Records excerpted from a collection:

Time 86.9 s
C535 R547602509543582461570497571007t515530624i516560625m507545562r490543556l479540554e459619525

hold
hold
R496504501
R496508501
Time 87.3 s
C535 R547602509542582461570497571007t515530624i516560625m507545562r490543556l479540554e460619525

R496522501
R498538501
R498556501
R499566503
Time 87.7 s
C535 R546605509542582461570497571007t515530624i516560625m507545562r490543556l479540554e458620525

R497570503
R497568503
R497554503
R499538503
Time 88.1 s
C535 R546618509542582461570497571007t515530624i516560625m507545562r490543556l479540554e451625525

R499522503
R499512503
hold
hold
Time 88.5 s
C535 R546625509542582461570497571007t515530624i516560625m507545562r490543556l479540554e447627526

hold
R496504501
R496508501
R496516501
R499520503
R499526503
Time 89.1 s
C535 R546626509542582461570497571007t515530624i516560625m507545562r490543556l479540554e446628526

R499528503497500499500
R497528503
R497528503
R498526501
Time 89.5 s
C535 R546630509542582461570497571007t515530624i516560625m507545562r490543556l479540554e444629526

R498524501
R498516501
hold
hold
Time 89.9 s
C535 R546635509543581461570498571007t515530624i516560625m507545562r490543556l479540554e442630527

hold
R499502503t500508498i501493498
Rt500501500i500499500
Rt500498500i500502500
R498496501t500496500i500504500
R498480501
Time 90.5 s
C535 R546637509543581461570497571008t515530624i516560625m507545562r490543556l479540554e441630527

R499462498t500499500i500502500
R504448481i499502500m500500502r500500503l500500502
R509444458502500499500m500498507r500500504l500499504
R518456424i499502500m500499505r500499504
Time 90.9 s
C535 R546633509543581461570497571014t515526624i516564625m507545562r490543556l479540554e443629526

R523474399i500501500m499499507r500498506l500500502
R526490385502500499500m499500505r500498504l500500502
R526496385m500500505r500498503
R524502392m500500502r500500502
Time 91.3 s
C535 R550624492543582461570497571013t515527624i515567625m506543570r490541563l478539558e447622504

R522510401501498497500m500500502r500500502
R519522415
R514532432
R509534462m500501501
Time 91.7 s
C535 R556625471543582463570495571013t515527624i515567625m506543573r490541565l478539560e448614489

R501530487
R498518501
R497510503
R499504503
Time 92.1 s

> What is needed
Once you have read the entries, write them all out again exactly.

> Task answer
Time 86.9 s
C535 R547602509543582461570497571007t515530624i516560625m507545562r490543556l479540554e459619525

hold
hold
R496504501
R496508501
Time 87.3 s
C535 R547602509542582461570497571007t515530624i516560625m507545562r490543556l479540554e460619525

R496522501
R498538501
R498556501
R499566503
Time 87.7 s
C535 R546605509542582461570497571007t515530624i516560625m507545562r490543556l479540554e458620525

R497570503
R497568503
R497554503
R499538503
Time 88.1 s
C535 R546618509542582461570497571007t515530624i516560625m507545562r490543556l479540554e451625525

R499522503
R499512503
hold
hold
Time 88.5 s
C535 R546625509542582461570497571007t515530624i516560625m507545562r490543556l479540554e447627526

hold
R496504501
R496508501
R496516501
R499520503
R499526503
Time 89.1 s
C535 R546626509542582461570497571007t515530624i516560625m507545562r490543556l479540554e446628526

R499528503497500499500
R497528503
R497528503
R498526501
Time 89.5 s
C535 R546630509542582461570497571007t515530624i516560625m507545562r490543556l479540554e444629526

R498524501
R498516501
hold
hold
Time 89.9 s
C535 R546635509543581461570498571007t515530624i516560625m507545562r490543556l479540554e442630527

hold
R499502503t500508498i501493498
Rt500501500i500499500
Rt500498500i500502500
R498496501t500496500i500504500
R498480501
Time 90.5 s
C535 R546637509543581461570497571008t515530624i516560625m507545562r490543556l479540554e441630527

R499462498t500499500i500502500
R504448481i499502500m500500502r500500503l500500502
R509444458502500499500m500498507r500500504l500499504
R518456424i499502500m500499505r500499504
Time 90.9 s
C535 R546633509543581461570497571014t515526624i516564625m507545562r490543556l479540554e443629526

R523474399i500501500m499499507r500498506l500500502
R526490385502500499500m499500505r500498504l500500502
R526496385m500500505r500498503
R524502392m500500502r500500502
Time 91.3 s
C535 R550624492543582461570497571013t515527624i515567625m506543570r490541563l478539558e447622504

R522510401501498497500m500500502r500500502
R519522415
R514532432
R509534462m500501501
Time 91.7 s
C535 R556625471543582463570495571013t515527624i515567625m506543573r490541565l478539560e448614489

R501530487
R498518501
R497510503
R499504503
Time 92.1 s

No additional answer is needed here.